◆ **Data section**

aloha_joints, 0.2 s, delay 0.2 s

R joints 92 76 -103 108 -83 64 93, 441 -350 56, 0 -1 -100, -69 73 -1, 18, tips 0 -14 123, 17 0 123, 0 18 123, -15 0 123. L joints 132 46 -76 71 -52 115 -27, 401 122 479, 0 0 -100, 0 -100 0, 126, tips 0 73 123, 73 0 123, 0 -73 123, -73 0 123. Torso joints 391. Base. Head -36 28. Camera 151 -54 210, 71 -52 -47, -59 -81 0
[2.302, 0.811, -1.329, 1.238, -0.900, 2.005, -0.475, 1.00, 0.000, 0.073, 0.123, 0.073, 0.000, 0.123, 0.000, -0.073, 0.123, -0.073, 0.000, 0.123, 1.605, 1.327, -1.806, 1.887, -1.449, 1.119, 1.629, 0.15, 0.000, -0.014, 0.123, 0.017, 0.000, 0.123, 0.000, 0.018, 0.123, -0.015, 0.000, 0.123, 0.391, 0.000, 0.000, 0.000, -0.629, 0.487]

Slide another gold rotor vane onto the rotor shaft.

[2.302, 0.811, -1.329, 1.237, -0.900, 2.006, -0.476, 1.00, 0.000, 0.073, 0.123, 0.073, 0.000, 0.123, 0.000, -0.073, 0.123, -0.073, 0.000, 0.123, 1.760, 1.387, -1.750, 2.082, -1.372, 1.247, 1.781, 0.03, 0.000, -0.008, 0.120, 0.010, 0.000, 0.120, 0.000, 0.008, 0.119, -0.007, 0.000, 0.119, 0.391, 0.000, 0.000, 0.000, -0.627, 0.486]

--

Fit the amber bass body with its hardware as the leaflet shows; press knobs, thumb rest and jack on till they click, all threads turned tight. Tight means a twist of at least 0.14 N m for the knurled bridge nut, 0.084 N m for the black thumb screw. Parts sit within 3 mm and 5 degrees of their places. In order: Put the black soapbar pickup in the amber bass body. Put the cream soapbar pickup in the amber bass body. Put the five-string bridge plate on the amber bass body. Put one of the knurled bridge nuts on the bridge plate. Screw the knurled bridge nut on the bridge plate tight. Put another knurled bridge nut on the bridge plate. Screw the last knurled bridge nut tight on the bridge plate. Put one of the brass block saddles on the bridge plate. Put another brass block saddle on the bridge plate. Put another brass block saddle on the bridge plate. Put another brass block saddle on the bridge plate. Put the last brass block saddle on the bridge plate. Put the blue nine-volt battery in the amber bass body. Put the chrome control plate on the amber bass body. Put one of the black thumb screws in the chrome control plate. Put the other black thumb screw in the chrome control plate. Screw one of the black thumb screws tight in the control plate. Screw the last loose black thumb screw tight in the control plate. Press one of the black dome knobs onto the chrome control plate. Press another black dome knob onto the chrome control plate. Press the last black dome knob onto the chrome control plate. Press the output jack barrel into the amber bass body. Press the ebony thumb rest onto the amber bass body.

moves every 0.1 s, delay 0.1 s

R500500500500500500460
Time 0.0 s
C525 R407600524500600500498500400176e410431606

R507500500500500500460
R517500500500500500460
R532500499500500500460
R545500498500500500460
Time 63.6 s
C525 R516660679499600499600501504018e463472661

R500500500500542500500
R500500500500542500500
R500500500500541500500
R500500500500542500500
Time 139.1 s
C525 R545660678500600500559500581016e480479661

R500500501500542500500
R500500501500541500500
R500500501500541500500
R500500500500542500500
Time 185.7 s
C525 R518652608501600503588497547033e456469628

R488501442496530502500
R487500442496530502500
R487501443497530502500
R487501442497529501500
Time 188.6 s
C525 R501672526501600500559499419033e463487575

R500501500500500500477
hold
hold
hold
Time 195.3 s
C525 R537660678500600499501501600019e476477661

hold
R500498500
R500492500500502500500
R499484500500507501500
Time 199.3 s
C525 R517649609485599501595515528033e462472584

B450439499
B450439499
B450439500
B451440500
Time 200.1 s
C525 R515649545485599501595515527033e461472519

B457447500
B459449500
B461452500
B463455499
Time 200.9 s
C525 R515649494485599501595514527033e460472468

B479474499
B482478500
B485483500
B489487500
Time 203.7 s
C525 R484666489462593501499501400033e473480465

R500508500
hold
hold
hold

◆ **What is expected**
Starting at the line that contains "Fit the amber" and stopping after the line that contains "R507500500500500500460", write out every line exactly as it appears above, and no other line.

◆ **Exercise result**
Fit the amber bass body with its hardware as the leaflet shows; press knobs, thumb rest and jack on till they click, all threads turned tight. Tight means a twist of at least 0.14 N m for the knurled bridge nut, 0.084 N m for the black thumb screw. Parts sit within 3 mm and 5 degrees of their places. In order: Put the black soapbar pickup in the amber bass body. Put the cream soapbar pickup in the amber bass body. Put the five-string bridge plate on the amber bass body. Put one of the knurled bridge nuts on the bridge plate. Screw the knurled bridge nut on the bridge plate tight. Put another knurled bridge nut on the bridge plate. Screw the last knurled bridge nut tight on the bridge plate. Put one of the brass block saddles on the bridge plate. Put another brass block saddle on the bridge plate. Put another brass block saddle on the bridge plate. Put another brass block saddle on the bridge plate. Put the last brass block saddle on the bridge plate. Put the blue nine-volt battery in the amber bass body. Put the chrome control plate on the amber bass body. Put one of the black thumb screws in the chrome control plate. Put the other black thumb screw in the chrome control plate. Screw one of the black thumb screws tight in the control plate. Screw the last loose black thumb screw tight in the control plate. Press one of the black dome knobs onto the chrome control plate. Press another black dome knob onto the chrome control plate. Press the last black dome knob onto the chrome control plate. Press the output jack barrel into the amber bass body. Press the ebony thumb rest onto the amber bass body.

moves every 0.1 s, delay 0.1 s

R500500500500500500460
Time 0.0 s
C525 R407600524500600500498500400176e410431606

R507500500500500500460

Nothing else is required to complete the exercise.